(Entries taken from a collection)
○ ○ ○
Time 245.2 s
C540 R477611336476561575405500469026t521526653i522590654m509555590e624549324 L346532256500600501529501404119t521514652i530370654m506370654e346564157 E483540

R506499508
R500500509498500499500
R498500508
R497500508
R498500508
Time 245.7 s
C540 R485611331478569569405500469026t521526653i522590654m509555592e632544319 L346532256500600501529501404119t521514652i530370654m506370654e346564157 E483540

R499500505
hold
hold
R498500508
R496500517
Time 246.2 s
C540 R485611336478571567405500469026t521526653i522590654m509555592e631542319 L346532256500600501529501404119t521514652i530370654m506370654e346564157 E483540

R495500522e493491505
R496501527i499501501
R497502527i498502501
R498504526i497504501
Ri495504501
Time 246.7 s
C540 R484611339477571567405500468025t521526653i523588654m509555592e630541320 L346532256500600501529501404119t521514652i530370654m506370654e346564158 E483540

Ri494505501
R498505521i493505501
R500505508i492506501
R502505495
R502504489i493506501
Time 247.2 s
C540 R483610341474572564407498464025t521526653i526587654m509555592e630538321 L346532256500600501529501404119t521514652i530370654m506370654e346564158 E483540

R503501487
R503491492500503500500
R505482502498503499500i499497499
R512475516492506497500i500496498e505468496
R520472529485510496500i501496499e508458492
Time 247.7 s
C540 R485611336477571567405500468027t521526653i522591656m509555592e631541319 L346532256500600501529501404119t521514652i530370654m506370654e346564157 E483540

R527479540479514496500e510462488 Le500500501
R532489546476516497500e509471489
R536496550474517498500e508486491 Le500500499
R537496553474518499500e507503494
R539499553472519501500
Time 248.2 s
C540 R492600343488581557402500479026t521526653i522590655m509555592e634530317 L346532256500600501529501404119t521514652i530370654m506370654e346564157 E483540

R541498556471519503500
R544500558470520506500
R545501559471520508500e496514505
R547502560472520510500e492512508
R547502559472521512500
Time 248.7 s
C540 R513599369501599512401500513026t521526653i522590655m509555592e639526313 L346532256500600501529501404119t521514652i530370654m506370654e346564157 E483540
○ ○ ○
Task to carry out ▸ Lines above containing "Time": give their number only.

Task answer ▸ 8